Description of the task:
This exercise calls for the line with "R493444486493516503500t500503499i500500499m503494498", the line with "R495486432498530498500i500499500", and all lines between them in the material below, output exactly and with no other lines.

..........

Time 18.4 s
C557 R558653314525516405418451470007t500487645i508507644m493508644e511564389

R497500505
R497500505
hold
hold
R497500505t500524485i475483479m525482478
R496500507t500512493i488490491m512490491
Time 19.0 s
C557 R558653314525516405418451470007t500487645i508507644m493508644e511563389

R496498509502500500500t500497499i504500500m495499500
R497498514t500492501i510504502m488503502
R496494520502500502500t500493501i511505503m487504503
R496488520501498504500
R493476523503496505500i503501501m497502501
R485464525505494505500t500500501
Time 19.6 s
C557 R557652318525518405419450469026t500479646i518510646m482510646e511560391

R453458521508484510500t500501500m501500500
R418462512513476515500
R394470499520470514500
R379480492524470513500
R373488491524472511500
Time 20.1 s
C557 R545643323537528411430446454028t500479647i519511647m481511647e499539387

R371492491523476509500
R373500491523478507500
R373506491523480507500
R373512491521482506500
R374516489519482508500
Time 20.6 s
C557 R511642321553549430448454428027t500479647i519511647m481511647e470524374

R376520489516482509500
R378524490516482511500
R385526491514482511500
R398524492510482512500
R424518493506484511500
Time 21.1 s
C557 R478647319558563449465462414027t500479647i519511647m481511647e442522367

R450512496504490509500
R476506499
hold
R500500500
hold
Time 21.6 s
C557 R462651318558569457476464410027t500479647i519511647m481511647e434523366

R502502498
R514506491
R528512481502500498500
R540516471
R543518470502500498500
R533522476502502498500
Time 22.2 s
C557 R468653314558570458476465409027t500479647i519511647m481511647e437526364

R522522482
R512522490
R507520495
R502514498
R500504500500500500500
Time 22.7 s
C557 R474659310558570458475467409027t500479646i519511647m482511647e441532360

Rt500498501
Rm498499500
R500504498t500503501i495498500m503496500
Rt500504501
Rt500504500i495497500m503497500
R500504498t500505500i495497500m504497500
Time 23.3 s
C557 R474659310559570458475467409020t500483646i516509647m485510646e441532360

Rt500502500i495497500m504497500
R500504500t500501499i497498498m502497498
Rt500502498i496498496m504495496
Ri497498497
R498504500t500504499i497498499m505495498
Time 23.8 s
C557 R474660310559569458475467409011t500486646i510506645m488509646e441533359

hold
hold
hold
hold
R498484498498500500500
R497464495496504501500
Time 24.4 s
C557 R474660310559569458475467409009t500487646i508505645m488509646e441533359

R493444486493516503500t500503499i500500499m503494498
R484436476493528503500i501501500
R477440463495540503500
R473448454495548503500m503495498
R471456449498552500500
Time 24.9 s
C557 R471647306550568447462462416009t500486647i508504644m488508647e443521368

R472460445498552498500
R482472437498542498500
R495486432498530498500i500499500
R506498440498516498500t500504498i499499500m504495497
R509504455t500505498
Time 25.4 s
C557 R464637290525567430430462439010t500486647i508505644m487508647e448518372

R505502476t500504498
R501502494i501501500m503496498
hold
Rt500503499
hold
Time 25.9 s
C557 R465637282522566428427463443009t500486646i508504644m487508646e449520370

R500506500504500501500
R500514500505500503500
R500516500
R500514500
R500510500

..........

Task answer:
R493444486493516503500t500503499i500500499m503494498
R484436476493528503500i501501500
R477440463495540503500
R473448454495548503500m503495498
R471456449498552500500
Time 24.9 s
C557 R471647306550568447462462416009t500486647i508504644m488508647e443521368

R472460445498552498500
R482472437498542498500
R495486432498530498500i500499500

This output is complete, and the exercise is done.